I suspect other people trying to make Smalltalk faster were running into basically the same problem, and we all thought the Self system had the kind of technology that would eventually solve the problem, but it looked so advanced and complicated that it looked at least 10 years away from commercialization. I think that incredible apparent difficulty was what stopped everyone else from adopting the Self technology. It was just too daunting.

The two technologies came together when I started talking to Urs Hölzle, who had finished the second-generation Self compiler (and his Stanford thesis), and was looking for something interesting to do. After reading his thesis on type-feedback, I realized that the type-feedback technology was actually not as conceptually difficult as most people had thought: people had read all the Self papers and been impressed but terrified of it. No one else seemed to pick up on the fact that the type-feedback technology was actually nicely suited for a good, production-quality compiler, although a lot of changes and adaptations were needed compared to the way it was used in Self.

So this was a perfect opportunity- with Urs' technology (as well as Lars Bak, who had done a tremendous amount of work on the Self VM and knew its architecture inside and out), we had a type system and a compilation technology, which together were perfectly suited for a great production Smalltalk system, since they were independent of each other. This independence was critical, since the system would need to accept untyped as well as typed code, so that people could use the type system as much or as little as they wanted to, without impacting performance.

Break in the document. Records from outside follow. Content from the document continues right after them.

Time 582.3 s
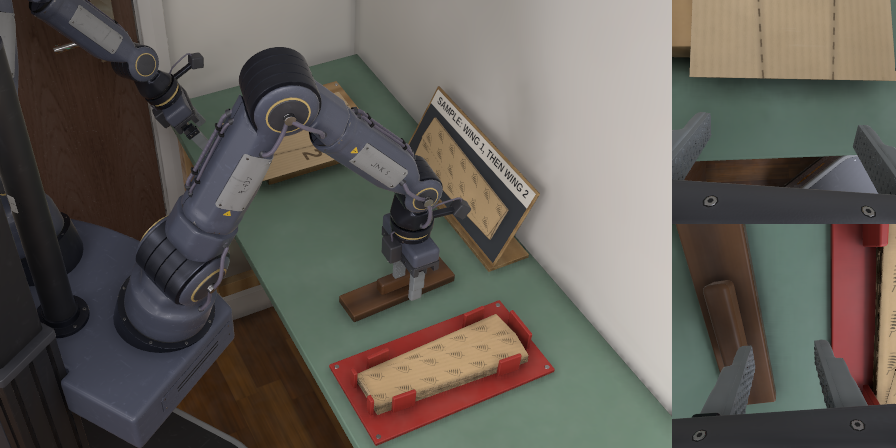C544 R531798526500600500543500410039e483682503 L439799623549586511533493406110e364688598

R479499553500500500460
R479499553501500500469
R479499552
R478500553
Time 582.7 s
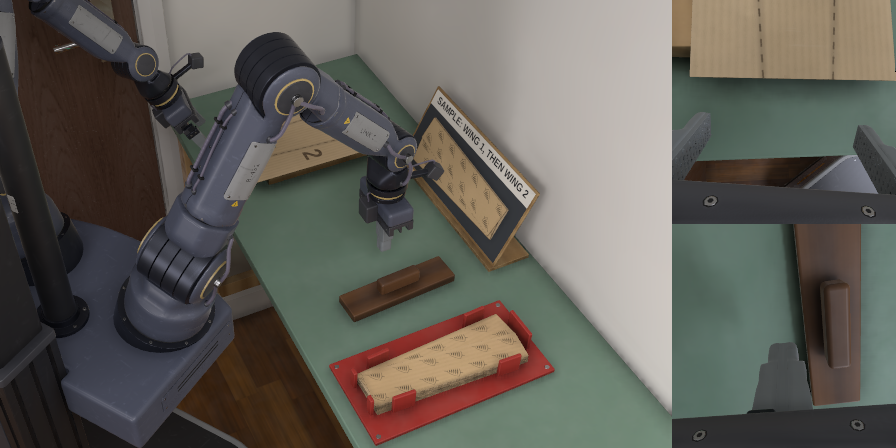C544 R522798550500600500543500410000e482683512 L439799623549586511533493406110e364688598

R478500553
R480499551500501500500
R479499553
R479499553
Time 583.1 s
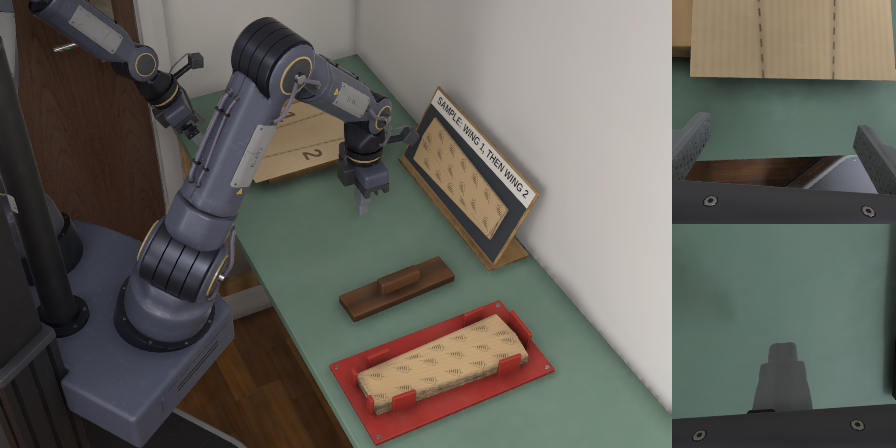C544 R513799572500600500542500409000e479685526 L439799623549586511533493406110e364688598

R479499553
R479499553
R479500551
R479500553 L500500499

So then we found some other really talented people, and put together a great team (in alphabetical order):

Lars Bak was the VM wizard.
Gilad Bracha wrote the typechecker, the reflective interface support, and mixins at the Smalltalk level.
Steffen Grarup, who worked not only on the VM, especially the garbage collector; but on the Smalltalk side, where he wrote the programming environment, as well as the source code manager and other things.
Robert Griesemer wrote the interpreter, the interpreter generator, most of the compiler, and other VM stuff. (He also wrote an even better compiler than the one running in this version, but it wasn't quite finished enough for us to use for this release- it would have been considerably faster).
David Griswold wrote the typed "Blue Book" libraries, and the glyph-based user-interface framework, the widgets and the HTML browser, and also managed the group.
Urs Hölzle of course worked on the compiler and the tricky inlining infrastructure that it used, and other VM stuff.
Later, Srdjan Mitrovic joined and did most of the adaptation of the technology to Java.

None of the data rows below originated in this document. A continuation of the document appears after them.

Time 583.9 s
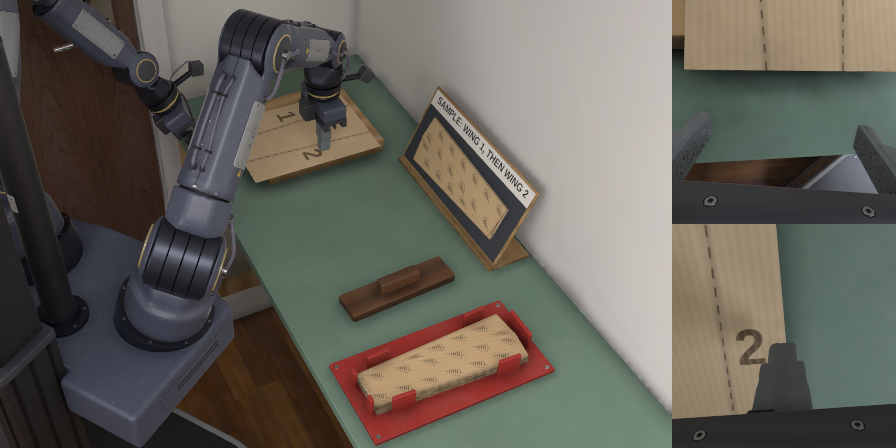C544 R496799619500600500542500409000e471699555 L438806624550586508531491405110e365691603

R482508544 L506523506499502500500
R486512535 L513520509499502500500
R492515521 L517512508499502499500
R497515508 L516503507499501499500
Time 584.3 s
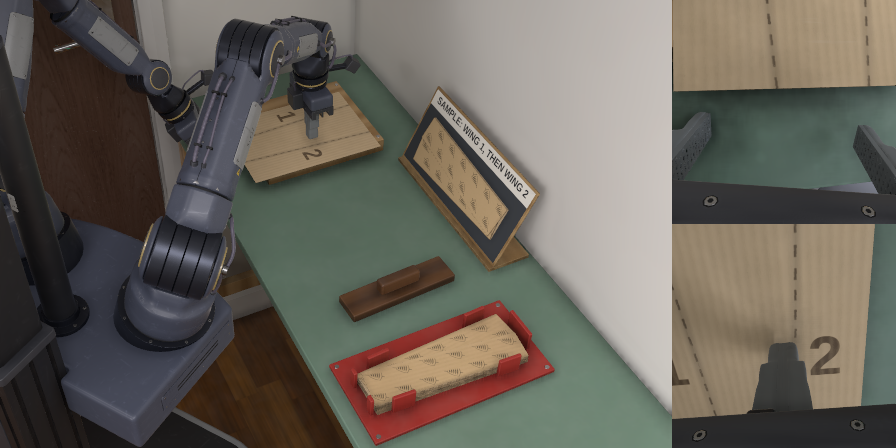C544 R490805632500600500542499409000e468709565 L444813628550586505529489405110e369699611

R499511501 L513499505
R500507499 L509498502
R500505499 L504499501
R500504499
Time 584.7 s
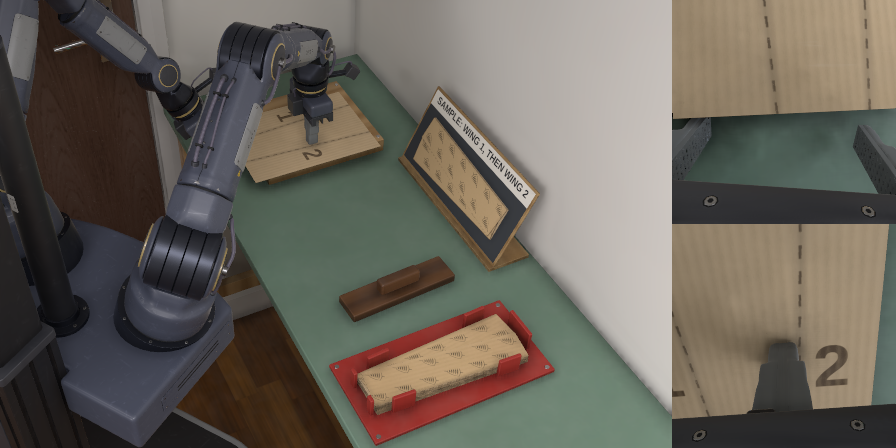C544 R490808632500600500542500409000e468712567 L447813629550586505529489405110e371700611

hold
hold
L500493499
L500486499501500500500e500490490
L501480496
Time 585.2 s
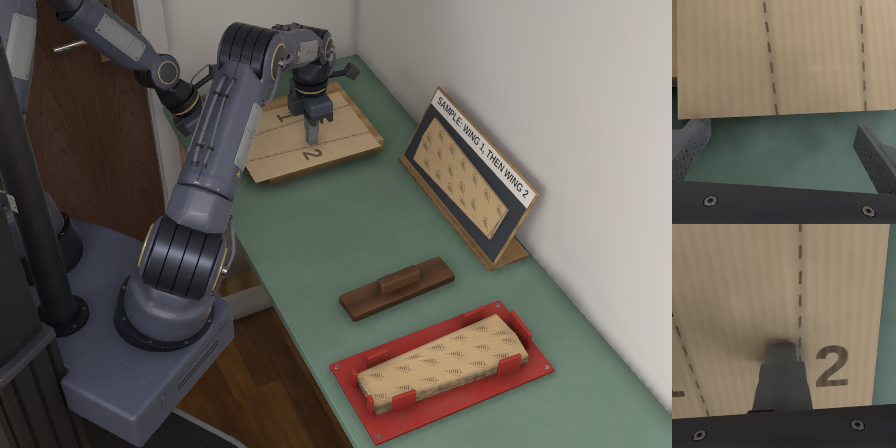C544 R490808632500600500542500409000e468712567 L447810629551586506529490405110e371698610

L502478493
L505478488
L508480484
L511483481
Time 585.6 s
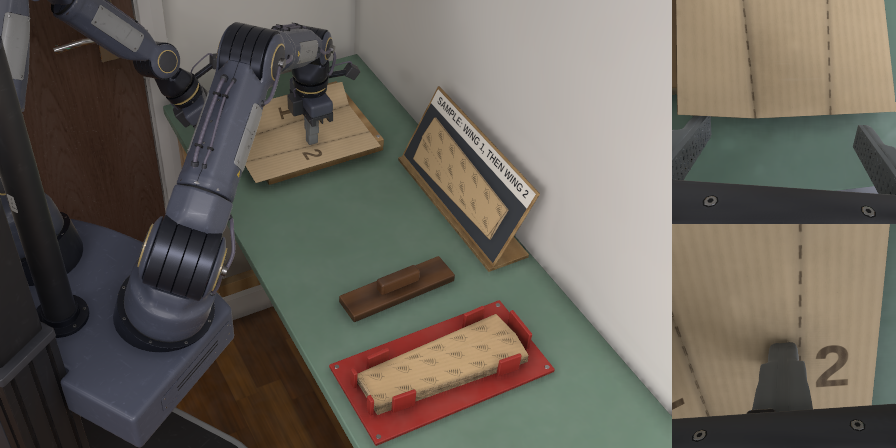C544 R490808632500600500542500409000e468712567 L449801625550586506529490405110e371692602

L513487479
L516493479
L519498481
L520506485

As mentioned in the introduction, work started on the system in the fall of 1994, and by 1996 the system was working nicely, but then the Java phenomenon happened and we eventually had to switch to Java before ever releasing it. The only public display of the technology was in late 1996, when we had a booth at OOPSLA and got quite a bit of attention. A few people got to evaluate it privately, and got terrific benchmark results (one well-known guy even got a speedup of 12 on some real Smalltalk code), but after that it disappeared from view, as we focused on Java.

As for the future: Strongtalk contains innovations that are still far ahead of virtually any existing mainstream language or VM. Now that Strongtalk is open source, the future is up to you!